Jimly mengatakan Presiden telah memutuskan agar mekanisme pengangkatan Kapolri yang berlaku saat ini tetap dipertahankan, yakni Kapolri diangkat Presiden dengan persetujuan DPR.
“Setelah berdiskusi plus-minusnya, Bapak Presiden memberi arahan ya sudah seperti sekarang saja. Jadi Kapolri tetap diangkat oleh Presiden atas persetujuan dari DPR seperti praktik sekarang ini,” ungkapnya.
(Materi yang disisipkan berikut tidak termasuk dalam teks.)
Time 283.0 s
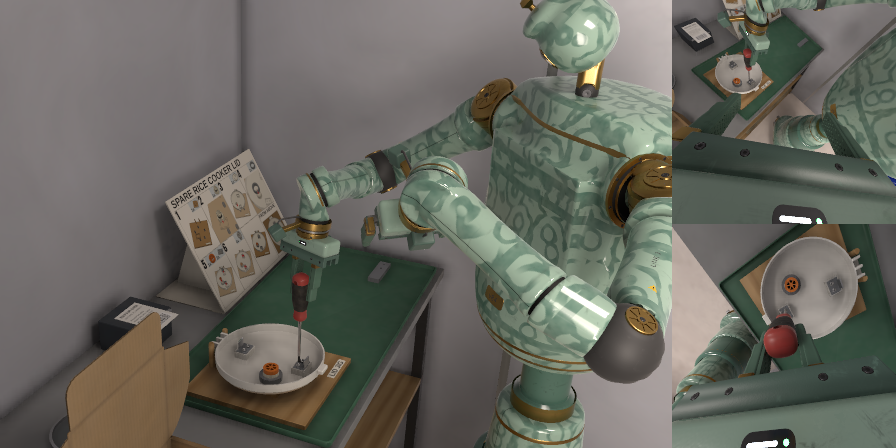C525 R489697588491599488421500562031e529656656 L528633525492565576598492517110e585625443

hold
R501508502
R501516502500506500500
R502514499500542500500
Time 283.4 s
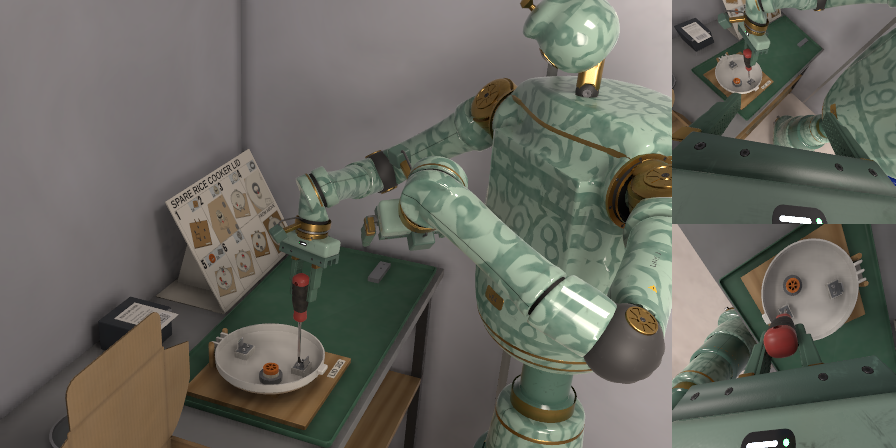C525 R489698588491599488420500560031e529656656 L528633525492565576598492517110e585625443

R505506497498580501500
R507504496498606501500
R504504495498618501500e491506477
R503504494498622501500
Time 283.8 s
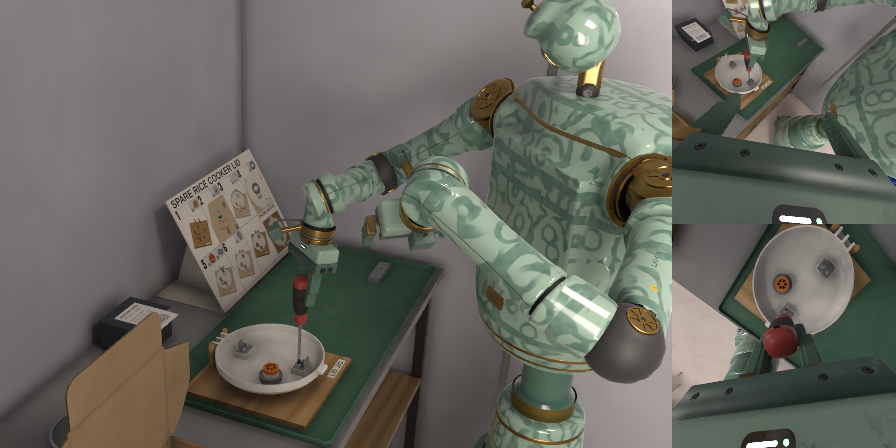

Lebih lanjut, Prabowo juga menyetujui penguatan fungsi pengawasan eksternal Polri melalui Komisi Kepolisian Nasional (Kompolnas) agar lebih independen dan memiliki kewenangan yang mengikat.
“Bapak Presiden sangat menyetujui untuk dilakukannya penguatan Kompolnas. Komisi Kepolisian Republik Indonesia diperkuat sehingga keputusan dan rekomendasinya mengikat dan keanggotaannya tidak lagi ex-officio seperti sekarang tapi disepakati dia independen,” tutur Jimly.
Selain itu, pemerintah juga akan mengatur secara lebih tegas mengenai jabatan yang dapat diduduki oleh anggota Polri di luar struktur kepolisian. Pengaturan tersebut akan dibuat secara limitatif dalam peraturan perundang-undangan.
Pertemuan ini menandai tahap akhir tugas KPRP setelah menyelesaikan mandat usai dilantik oleh Presiden Prabowo pada 7 November 2025 yang lalu. Selanjutnya, hasil rekomendasi tersebut akan menjadi dasar dalam penyusunan kebijakan dan regulasi untuk memperkuat institusi Polri ke depan.